MPDZ promotes DLL4-induced Notch signaling during angiogenesis.

Blood vessels transport oxygen and nutrients to all our organs and also remove waste products. New blood vessels form – in a process called angiogenesis – when a tissue is not receiving enough oxygen. This happens during normal development and wound healing, but also during tumor growth. Cells at the tip of a branching blood vessel sense when a tissue lacks oxygen and use proteins on their cell surfaces to help new vessels to grow. During this process, the tip cells of an existing vessel relay the signal from the tissue to other cells ‘behind’ them, in the so-called stalk of the vessel. It is known that tip- and stalk cells communicate by using specific proteins at their interfaces. The tip cells activate proteins called Notch ligands, such as DLL4, while stalk cells express the Notch receptor. During a process called Notch signaling, the ligands bind to the receptor, which becomes active and helps to control angiogenesis. It also hinders excessive vessel branching and so prevents the blood vessels from becoming leaky and inefficient. However, it was not known exactly how Notch ligands interact with their receptors on neighboring cells, and Notch signaling is regulated. Here, Tetzlaff et al. sought to answer these questions by using blood vessel cells from the human umbilical cord grown in the laboratory and blood vessel cells in mice.

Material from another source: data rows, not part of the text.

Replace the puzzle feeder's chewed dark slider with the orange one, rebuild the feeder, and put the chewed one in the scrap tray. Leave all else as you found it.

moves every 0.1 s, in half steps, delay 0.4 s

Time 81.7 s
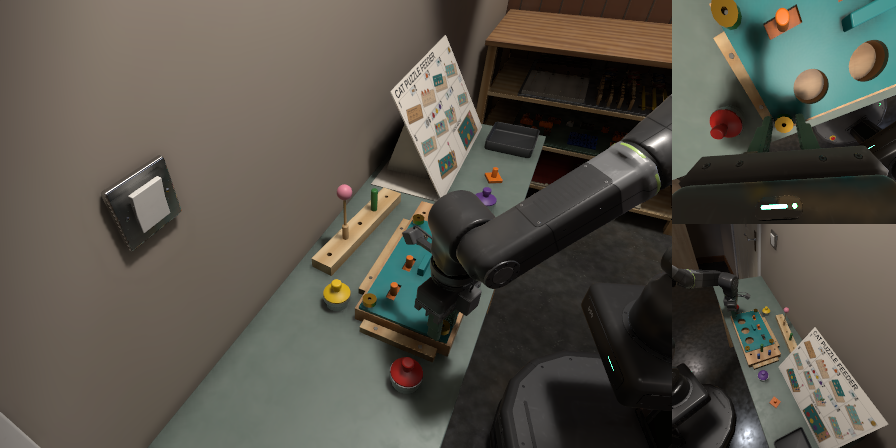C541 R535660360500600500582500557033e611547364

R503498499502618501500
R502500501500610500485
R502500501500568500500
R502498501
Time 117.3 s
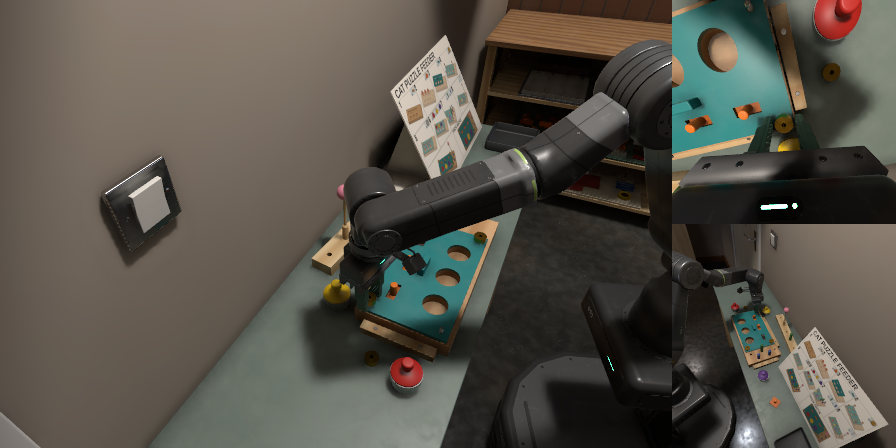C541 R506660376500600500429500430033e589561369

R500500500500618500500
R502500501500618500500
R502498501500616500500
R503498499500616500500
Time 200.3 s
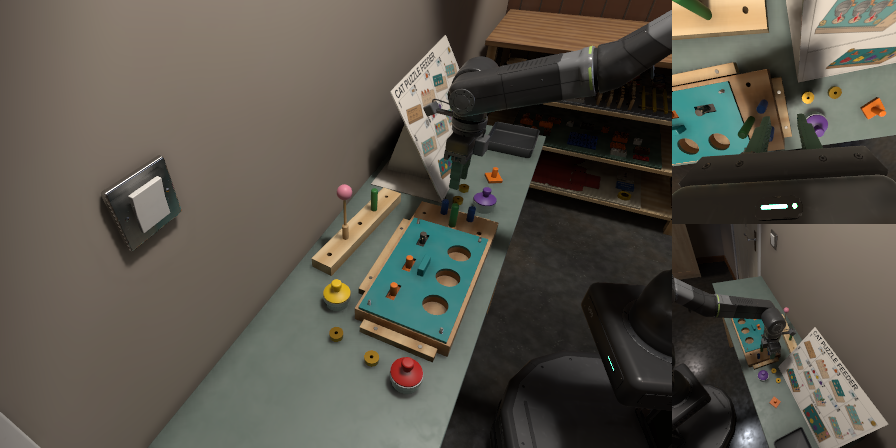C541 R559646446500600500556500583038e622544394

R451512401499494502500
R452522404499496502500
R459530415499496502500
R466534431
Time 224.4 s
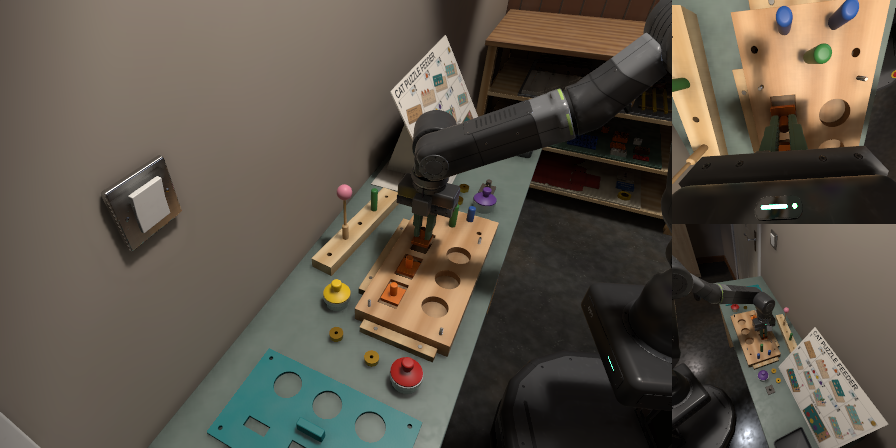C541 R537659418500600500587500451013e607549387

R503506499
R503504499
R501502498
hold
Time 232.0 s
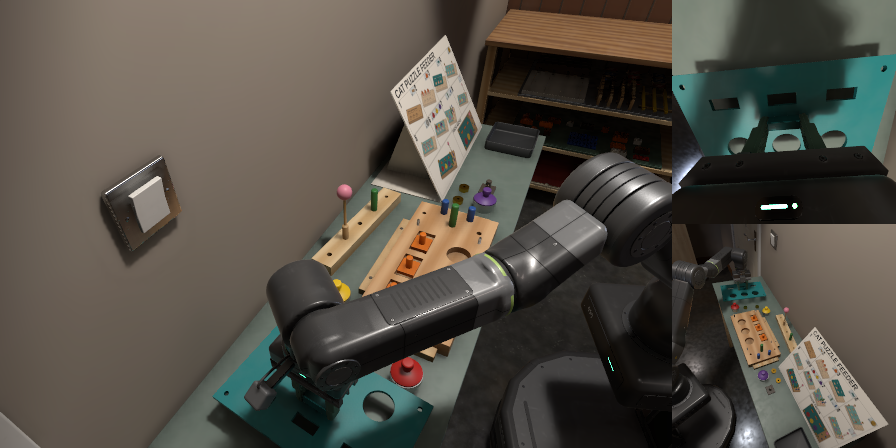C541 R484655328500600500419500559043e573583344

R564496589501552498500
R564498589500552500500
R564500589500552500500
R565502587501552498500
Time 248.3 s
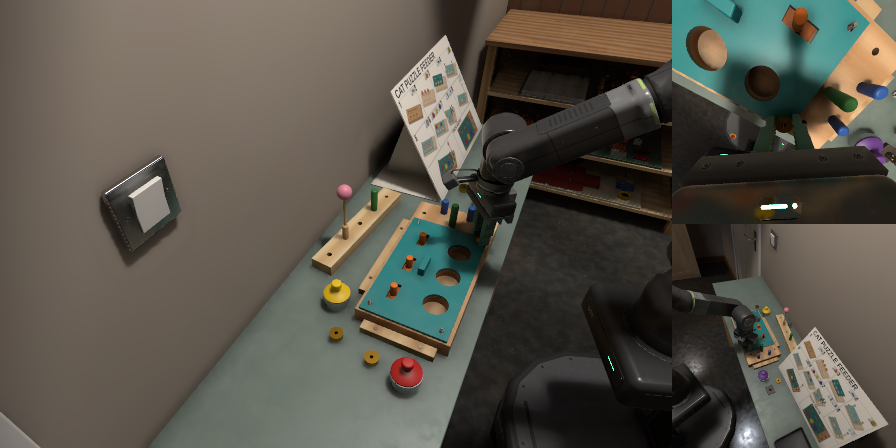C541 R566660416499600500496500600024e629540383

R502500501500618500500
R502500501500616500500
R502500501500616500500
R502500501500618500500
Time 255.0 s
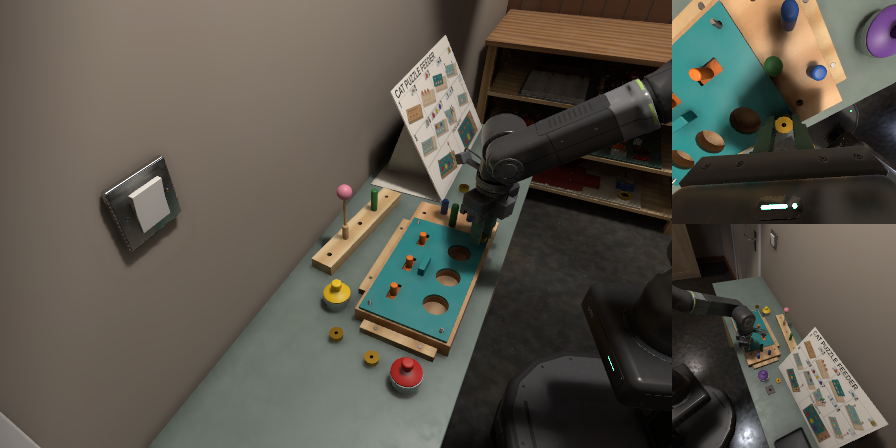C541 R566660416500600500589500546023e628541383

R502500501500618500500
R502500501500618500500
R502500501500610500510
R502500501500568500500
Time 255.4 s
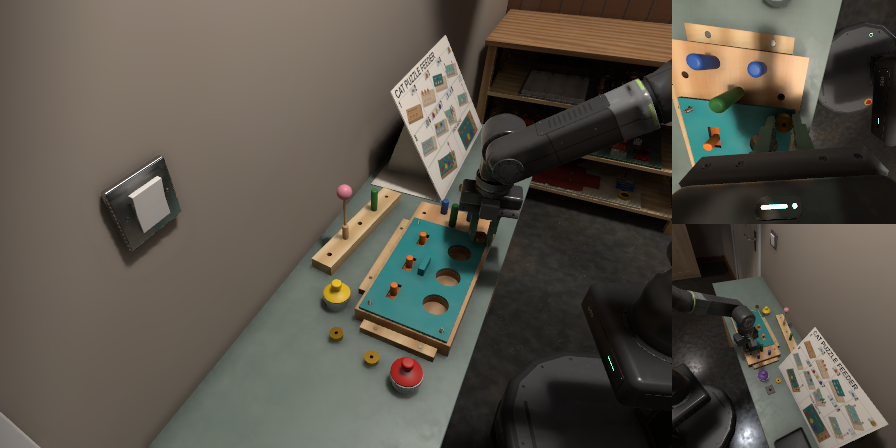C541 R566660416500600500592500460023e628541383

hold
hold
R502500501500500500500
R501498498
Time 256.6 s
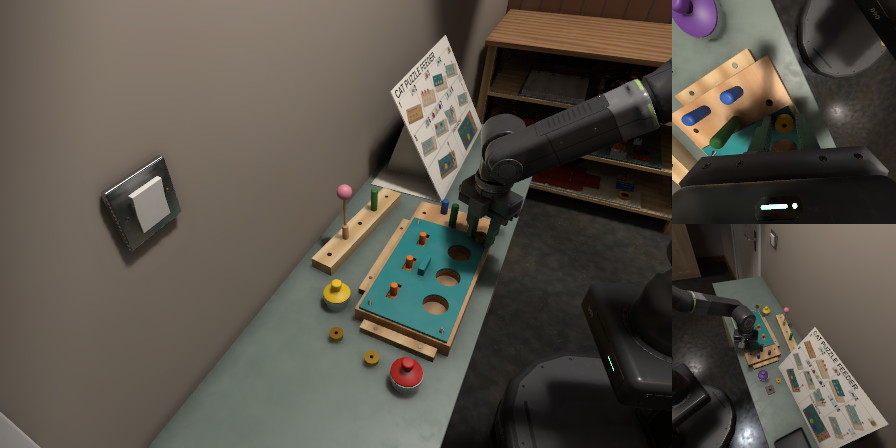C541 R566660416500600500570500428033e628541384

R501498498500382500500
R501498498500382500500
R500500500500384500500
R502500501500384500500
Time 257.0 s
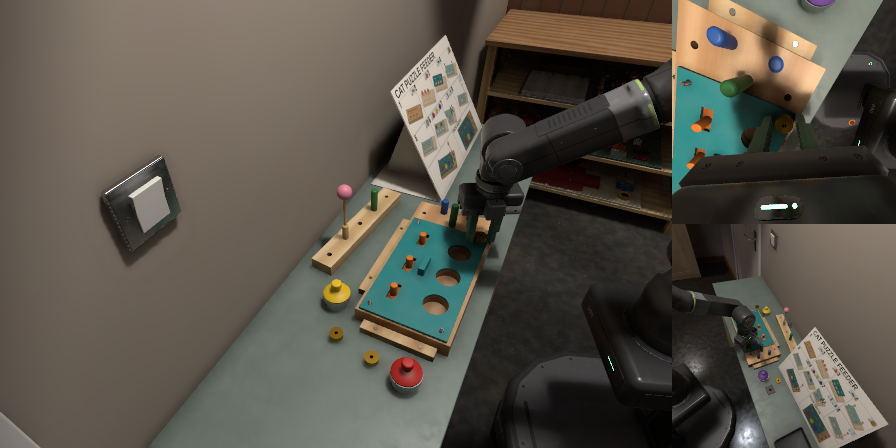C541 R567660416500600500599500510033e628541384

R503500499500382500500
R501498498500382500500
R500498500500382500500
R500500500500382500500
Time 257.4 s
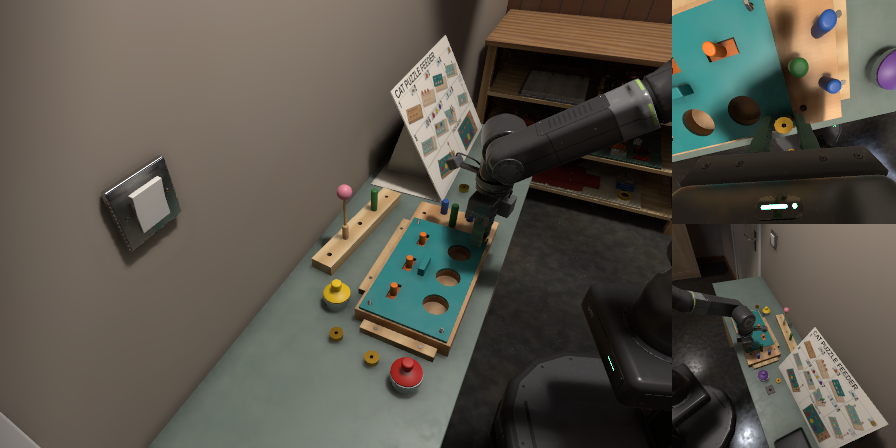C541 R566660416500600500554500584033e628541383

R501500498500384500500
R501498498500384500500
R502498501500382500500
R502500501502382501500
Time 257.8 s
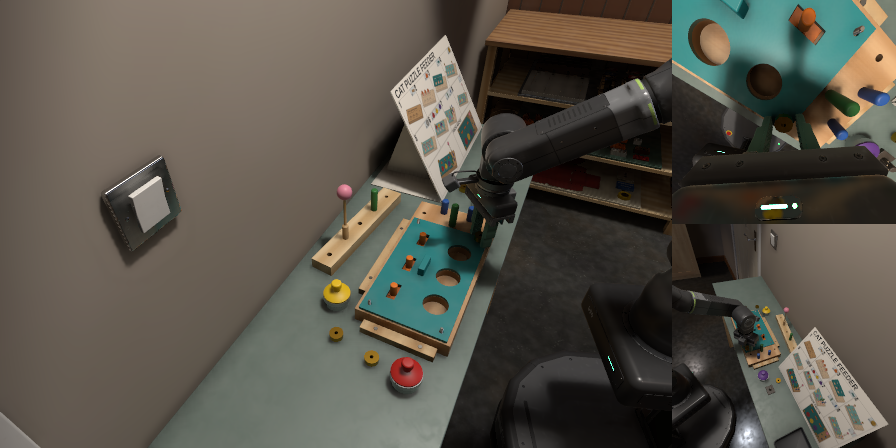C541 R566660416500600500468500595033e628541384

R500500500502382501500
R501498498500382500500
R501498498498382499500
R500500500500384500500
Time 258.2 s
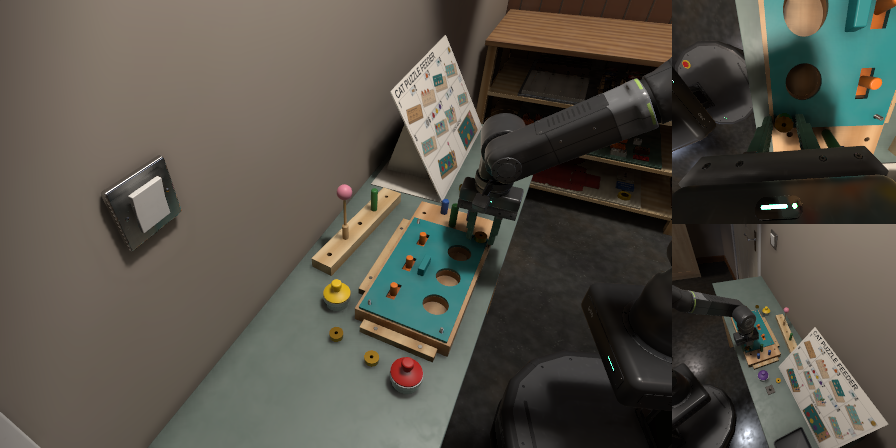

The results showed that the proteins DLL1 and DLL4 interacted with a protein called MPDZ. This interaction stabilized the DLL proteins at the cell membrane, which increased the Notch-signaling activity. When Tetzlaff et al. experimentally reduced the amount of MPDZ in the laboratory-grown cells, the Notch signaling decreased. Furthermore, the cells with less MPDZ formed more branching structures. And when MPDZ was genetically removed in mice, the embryos had more branched blood vessels in their developing brains. Lastly, when mice without MPDZ were transplanted with tumor cells, the tumors contained more, but leakier, blood vessels and were not supplied with enough oxygen. This suggests that MPDZ is an important factor that helps to regulate angiogenesis by enhancing Notch signaling between tip and branch cells in a new blood vessel. The increased activity of the Notch limits new blood vessels from branching too much. A better understanding of how blood vessels form or become leaky may help to find ways to prevent tumors from growing.